The ongoing war in Ukraine serves as a contemporary case study of communication in battle, illustrating the struggle between military forces of unequal strength. Despite its technological advancements, Ukraine remains outmatched by Russia’s well-established defense industry and its significant edge in electronic warfare (EW).
Consequently, Ukraine may need to seek more cost-effective communication solutions rather than trying to compete with Russia on the electronic warfare front.
Since the advent of two-way radios, militaries have increasingly relied on the electromagnetic spectrum (EMS) instead of physical cables for communication. Almost immediately, adversaries began developing countermeasures to disrupt this new domain, such as introducing false signals on the same frequency or even targeting radio operators. This initiated a persistent cycle of competition in electronic warfare that continues to evolve. Modern military operations depend heavily on access to the EMS for communications, navigation, and overall command and control (C2). As a result, near-peer competitors have invested in strategies to deny their adversaries access to the EMS. Competing with major military powers in this rapidly advancing technological landscape demands substantial investment, intelligence on adversary capabilities, and continuous innovation.
However, this approach may not be viable or suitable for a nation like Ukraine, which operates on a comparatively leaner defense budget than its larger opponent.
For a smaller military power grappling with a regional aggressor, it may be more advantageous to utilize past communication techniques to evade EW attacks aimed at crippling EMS systems. Employing legacy communication methods can prove to be more economical than developing a secure wireless architecture in a high-risk environment. Moreover, by decreasing reliance on the EMS for secure communications, a military can enact „spectrum denial” at the frontlines, jamming radio frequencies without the risk of disrupting its own communications.

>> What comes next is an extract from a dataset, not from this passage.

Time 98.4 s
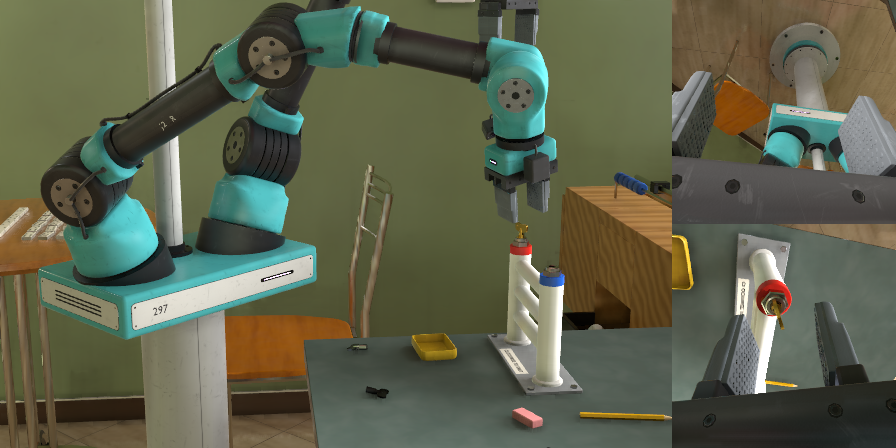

At the onset of the 2022 Russian invasion of Ukraine, Russian forces employed EW tactics extensively to target Ukrainian air defenses and radio communications. However, following Russia’s previous aggression in 2014, Ukraine anticipated these tactics. As a result, Ukraine was less dependent on the EMS for tactical communications and adapted swiftly to traditional methods, such as deploying runners and dispatch drivers.
Conversely, Russia experienced significant operational challenges due to its jamming efforts, which hindered its command capabilities on the battlefield. Although detrimental to both parties, EMS denial disproportionately affected the attacking force, which relied heavily on technological solutions. Realizing this after the first week of conflict, Russia decided to ease the suppression of Ukrainian radar and communications. While having EW superiority would be beneficial, Ukraine’s reduced dependence on the EMS, along with other strategic factors, lessened Russia’s considerable EW advantage during the invasion’s initial phases.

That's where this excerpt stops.